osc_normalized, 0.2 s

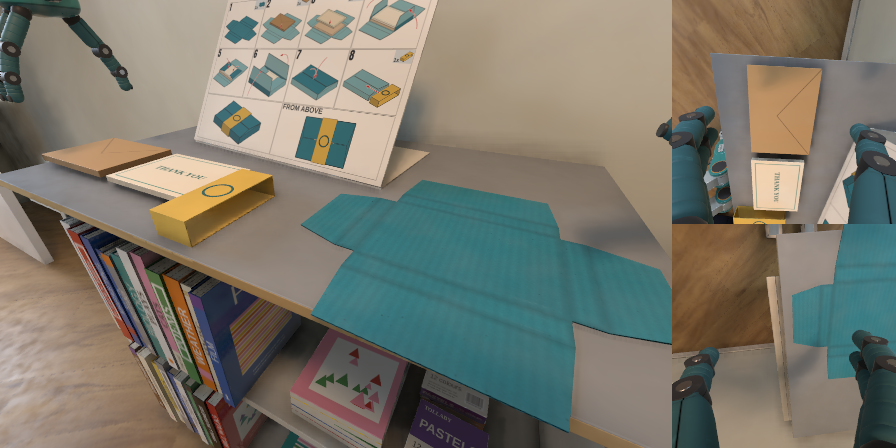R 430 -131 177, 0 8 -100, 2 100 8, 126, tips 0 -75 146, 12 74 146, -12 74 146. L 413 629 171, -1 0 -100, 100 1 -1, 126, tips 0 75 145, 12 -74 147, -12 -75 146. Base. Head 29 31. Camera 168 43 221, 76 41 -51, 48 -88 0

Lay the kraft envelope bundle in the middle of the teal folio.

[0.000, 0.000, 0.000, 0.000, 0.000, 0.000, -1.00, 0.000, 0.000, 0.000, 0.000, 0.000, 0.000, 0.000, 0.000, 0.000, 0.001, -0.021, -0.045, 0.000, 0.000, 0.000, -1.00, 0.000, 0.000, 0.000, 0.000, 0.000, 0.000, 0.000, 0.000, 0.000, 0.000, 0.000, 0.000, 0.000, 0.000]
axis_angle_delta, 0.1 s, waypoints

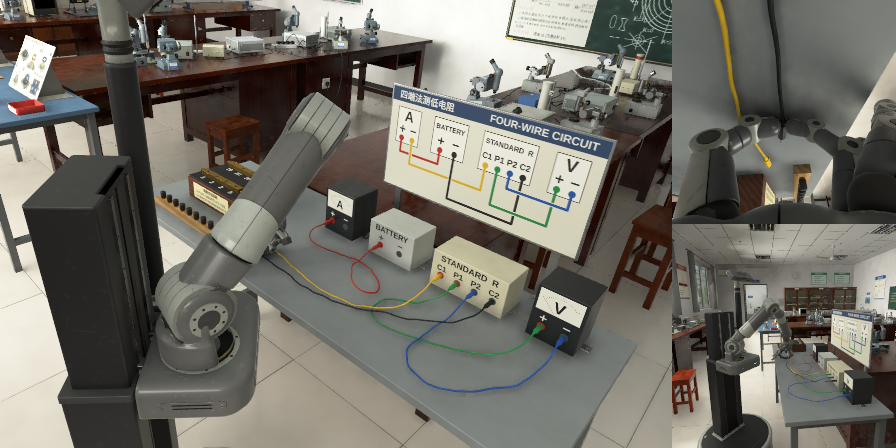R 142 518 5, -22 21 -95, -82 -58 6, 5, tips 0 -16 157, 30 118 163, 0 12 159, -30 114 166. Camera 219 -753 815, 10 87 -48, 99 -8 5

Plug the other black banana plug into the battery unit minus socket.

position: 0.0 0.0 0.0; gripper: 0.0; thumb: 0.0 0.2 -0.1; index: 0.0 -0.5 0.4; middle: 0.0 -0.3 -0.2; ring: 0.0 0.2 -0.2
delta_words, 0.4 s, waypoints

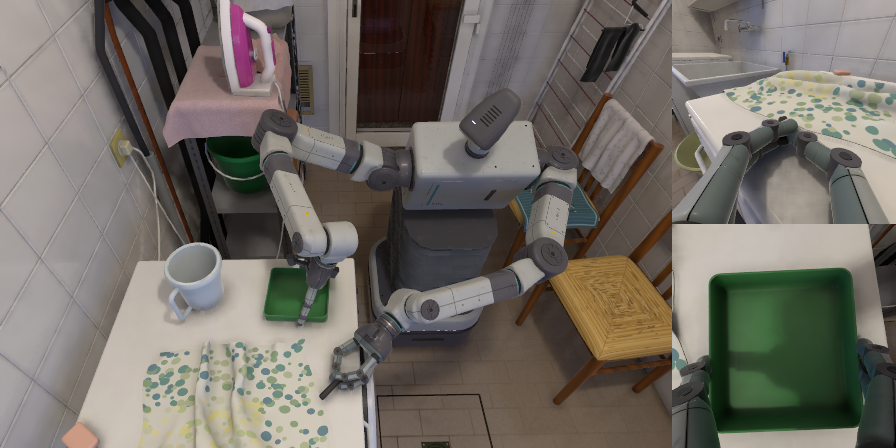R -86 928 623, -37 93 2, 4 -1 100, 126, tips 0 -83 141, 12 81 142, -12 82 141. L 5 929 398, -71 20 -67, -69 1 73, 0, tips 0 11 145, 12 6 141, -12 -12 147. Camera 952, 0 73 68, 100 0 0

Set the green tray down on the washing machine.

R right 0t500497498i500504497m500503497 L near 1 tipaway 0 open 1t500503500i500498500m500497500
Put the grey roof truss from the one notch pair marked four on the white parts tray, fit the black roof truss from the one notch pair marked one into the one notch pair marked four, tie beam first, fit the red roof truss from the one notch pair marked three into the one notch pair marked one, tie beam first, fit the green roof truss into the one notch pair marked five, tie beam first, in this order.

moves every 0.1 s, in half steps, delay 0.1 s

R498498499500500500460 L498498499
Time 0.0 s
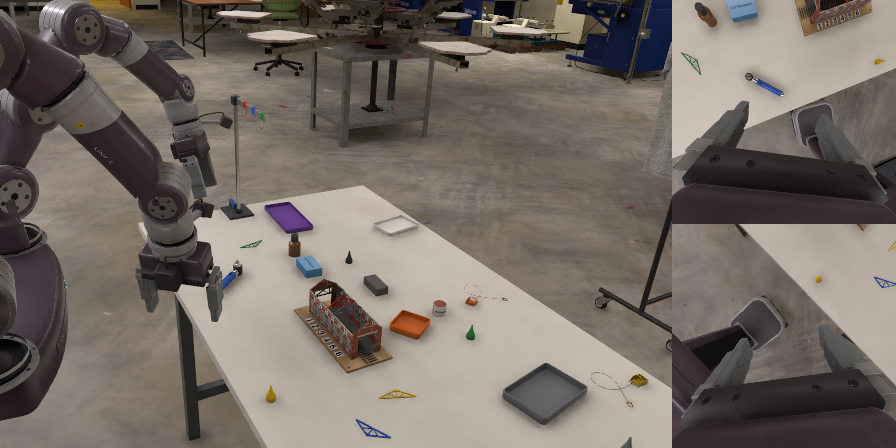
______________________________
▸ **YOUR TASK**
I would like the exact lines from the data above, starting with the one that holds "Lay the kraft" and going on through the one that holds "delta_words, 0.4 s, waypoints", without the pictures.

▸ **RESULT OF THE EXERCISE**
Lay the kraft envelope bundle in the middle of the teal folio.

[0.000, 0.000, 0.000, 0.000, 0.000, 0.000, -1.00, 0.000, 0.000, 0.000, 0.000, 0.000, 0.000, 0.000, 0.000, 0.000, 0.001, -0.021, -0.045, 0.000, 0.000, 0.000, -1.00, 0.000, 0.000, 0.000, 0.000, 0.000, 0.000, 0.000, 0.000, 0.000, 0.000, 0.000, 0.000, 0.000, 0.000]
axis_angle_delta, 0.1 s, waypoints

R 142 518 5, -22 21 -95, -82 -58 6, 5, tips 0 -16 157, 30 118 163, 0 12 159, -30 114 166. Camera 219 -753 815, 10 87 -48, 99 -8 5

Plug the other black banana plug into the battery unit minus socket.

position: 0.0 0.0 0.0; gripper: 0.0; thumb: 0.0 0.2 -0.1; index: 0.0 -0.5 0.4; middle: 0.0 -0.3 -0.2; ring: 0.0 0.2 -0.2
delta_words, 0.4 s, waypoints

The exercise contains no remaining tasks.